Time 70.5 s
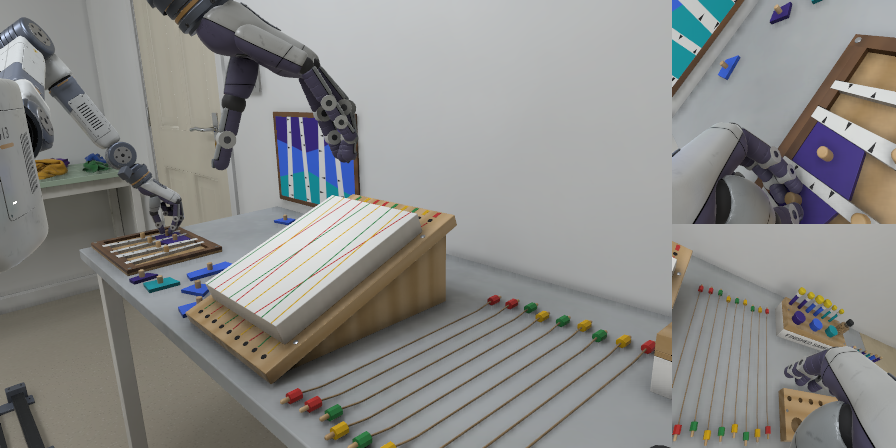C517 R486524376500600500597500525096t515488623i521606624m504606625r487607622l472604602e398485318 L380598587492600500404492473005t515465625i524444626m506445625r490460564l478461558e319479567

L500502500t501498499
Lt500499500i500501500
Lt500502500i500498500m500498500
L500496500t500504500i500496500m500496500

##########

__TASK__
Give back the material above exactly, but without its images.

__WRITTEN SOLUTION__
Time 70.5 s
C517 R486524376500600500597500525096t515488623i521606624m504606625r487607622l472604602e398485318 L380598587492600500404492473005t515465625i524444626m506445625r490460564l478461558e319479567

L500502500t501498499
Lt500499500i500501500
Lt500502500i500498500m500498500
L500496500t500504500i500496500m500496500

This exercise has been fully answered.